What you should see is:

ls: cannot access /fake/directory: No such file or directory

Now you're probably thinking, shouldn't that message have been sent to the file? There is actually another I/O stream in play here called standard error (stderr). By default, stderr sends its output to the screen as well, it's a completely different stream than stdout. So you'll need to redirect its output a different way.

Unfortunately the redirector is not as nice as using < or > but it's pretty close. We will have to use file descriptors. A file descriptor is a non-negative number that is used to access a file or stream. We will go in depth about this later, but for now know that the file descriptor for stdin, stdout and stderr is 0, 1, and 2 respectively.

So now if we want to redirect our stderr to the file we can do this:

ls /fake/directory 2> peanuts.txt

You should see just the stderr messages in peanuts.txt.

Now what if I wanted to see both stderr and stdout in the peanuts.txt file? It's possible to do this with file descriptors as well:

ls /fake/directory > peanuts.txt 2>&1

This sends the results of ls /fake/directory to the peanuts.txt file and then it redirects stderr to the stdout via 2>&1. The order of operations here matters, 2>&1 sends stderr to whatever stdout is pointing to. In this case stdout is pointing to a file, so 2>&1 also sends stderr to a file. So if you open up that peanuts.txt file you should see both stderr and stdout. In our case, the above command only outputs stderr.

There is a shorter way to redirect both stdout and stderr to a file:

ls /fake/directory &> peanuts.txt

Now what if I don't want any of that cruft and want to get rid of stderr messages completely? Well you can also redirect output to a special file call /dev/null and it will discard any input.

ls /fake/directory 2> /dev/null

What is the following command doing?

ls /fake/directory >> /dev/null 2>&1

4. pipe and tee

Let's get into some plumbing now, not really but kinda. Let's try a command:

ls -la /etc

You should see a very long list of items, it's a little hard to read actually. Instead of redirecting this output to a file, wouldn't it be nice if we could just see the output in another command like less? Well we can!

ls -la /etc | less

The pipe operator |, represented by a vertical bar, allows us to get the stdout of a command and make that the stdin to another process. In this case, we took the stdout of ls -la /etc and then piped it to the less command. The pipe command is extremely useful and we will continue to use it for all eternity.

Well what if I wanted to write the output of my command to two different streams? That's possible with the tee command:

ls | tee peanuts.txt

You should see the output of ls on your screen and if you open up the peanuts.txt file you should see the same information!

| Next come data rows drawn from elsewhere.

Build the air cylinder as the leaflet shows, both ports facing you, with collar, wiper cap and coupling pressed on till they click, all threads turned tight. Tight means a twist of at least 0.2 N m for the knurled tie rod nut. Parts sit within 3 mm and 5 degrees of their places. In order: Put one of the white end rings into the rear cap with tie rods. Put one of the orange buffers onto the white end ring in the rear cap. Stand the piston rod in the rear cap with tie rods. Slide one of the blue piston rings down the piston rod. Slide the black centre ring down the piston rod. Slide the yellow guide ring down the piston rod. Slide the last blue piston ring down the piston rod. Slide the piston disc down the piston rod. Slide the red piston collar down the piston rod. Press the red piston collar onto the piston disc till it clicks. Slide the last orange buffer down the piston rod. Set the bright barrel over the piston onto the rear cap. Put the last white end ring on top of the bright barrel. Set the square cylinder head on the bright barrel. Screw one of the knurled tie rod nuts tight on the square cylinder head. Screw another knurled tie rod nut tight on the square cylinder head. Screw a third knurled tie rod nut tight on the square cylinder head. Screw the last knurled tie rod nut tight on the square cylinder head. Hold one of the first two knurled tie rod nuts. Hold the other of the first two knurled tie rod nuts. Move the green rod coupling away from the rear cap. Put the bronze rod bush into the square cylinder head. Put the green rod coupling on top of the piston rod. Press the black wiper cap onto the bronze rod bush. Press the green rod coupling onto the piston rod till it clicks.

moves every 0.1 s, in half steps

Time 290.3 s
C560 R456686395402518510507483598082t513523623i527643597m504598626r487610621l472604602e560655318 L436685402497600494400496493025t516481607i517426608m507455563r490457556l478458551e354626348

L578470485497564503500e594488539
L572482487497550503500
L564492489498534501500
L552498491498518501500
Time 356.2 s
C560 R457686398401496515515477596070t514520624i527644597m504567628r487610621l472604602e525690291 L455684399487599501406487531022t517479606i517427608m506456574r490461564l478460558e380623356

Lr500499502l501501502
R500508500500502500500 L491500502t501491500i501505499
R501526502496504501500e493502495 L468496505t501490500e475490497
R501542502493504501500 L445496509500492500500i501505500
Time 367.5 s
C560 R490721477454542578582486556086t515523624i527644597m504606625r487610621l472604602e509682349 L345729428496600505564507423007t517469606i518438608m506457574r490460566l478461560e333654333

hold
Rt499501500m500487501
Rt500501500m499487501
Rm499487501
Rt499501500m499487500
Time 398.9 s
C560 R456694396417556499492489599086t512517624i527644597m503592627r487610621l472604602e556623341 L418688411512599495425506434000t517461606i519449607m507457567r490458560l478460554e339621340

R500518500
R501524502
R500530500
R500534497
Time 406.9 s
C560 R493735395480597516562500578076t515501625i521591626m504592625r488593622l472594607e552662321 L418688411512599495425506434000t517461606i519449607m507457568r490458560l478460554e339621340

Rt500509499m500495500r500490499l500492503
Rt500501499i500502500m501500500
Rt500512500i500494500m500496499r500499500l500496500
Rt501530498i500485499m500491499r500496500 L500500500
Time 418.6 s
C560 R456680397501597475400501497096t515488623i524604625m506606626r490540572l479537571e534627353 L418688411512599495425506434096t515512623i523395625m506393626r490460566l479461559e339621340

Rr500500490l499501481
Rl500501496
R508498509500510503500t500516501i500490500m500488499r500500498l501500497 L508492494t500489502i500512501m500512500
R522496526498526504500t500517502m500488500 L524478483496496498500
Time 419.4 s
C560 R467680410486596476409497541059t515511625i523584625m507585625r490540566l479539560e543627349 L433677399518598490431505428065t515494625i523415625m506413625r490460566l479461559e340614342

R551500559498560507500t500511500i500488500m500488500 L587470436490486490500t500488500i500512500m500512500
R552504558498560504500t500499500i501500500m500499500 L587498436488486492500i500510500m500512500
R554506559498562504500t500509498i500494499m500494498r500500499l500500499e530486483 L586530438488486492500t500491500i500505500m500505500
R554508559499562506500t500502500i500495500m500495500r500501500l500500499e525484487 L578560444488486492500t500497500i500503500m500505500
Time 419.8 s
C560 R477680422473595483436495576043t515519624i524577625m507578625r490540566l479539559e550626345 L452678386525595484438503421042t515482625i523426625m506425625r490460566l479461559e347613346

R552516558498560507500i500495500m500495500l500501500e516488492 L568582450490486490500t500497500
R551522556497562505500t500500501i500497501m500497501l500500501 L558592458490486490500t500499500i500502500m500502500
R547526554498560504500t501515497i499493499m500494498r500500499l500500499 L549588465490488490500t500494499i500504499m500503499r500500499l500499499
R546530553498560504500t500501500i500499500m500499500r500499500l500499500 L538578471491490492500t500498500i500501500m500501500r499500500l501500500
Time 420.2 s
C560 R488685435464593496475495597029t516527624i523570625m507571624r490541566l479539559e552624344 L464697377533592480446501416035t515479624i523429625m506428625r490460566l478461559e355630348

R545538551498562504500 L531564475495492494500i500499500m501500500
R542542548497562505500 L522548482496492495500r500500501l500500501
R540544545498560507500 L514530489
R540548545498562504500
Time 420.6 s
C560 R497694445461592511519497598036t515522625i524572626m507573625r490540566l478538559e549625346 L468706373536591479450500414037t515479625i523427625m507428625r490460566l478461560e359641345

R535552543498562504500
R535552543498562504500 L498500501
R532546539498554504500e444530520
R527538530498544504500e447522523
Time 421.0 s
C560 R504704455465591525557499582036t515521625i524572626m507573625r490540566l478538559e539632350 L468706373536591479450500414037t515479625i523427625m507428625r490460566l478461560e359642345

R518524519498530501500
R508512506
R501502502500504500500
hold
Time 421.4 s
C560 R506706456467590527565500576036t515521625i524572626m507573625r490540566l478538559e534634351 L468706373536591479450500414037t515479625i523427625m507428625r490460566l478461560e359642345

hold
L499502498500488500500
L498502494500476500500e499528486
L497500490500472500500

Try the following commands:

ls | tee peanuts.txt banan.txt

5. env (Environment)

Run the following command:

echo $HOME

You should see the path to your home directory, mine looks like /home/pete.

What about this command?

echo $USER

You should see your username!

Where is this information coming from? It's coming from your environment variables. You can view these by typing

env

This outputs a whole lot of information about the environment variables you currently have set. These variables contain useful information that the shell and other processes can use.

Here is a short example:

PATH=/usr/local/sbin:/usr/local/bin:/usr/sbin:/bin
PWD=/home/user
USER=pete

One particularly important variable is the PATH Variable. You can access these variables by sticking a $ infront of the variable name like so:

$ echo $PATH
# /usr/local/sbin:/usr/local/bin:/usr/sbin:/bin

This returns a list of paths separated by a colon that your system searches when it runs a command. Let's say you manually download and install a package from the internet and put it in to a non standard directory and want to run that command, you type $ coolcommand and the prompt says command not found. Well that's silly you are looking at the binary in a folder and know it exists. What is happening is that $PATH variable doesn't check that directory for this binary so it's throwing an error.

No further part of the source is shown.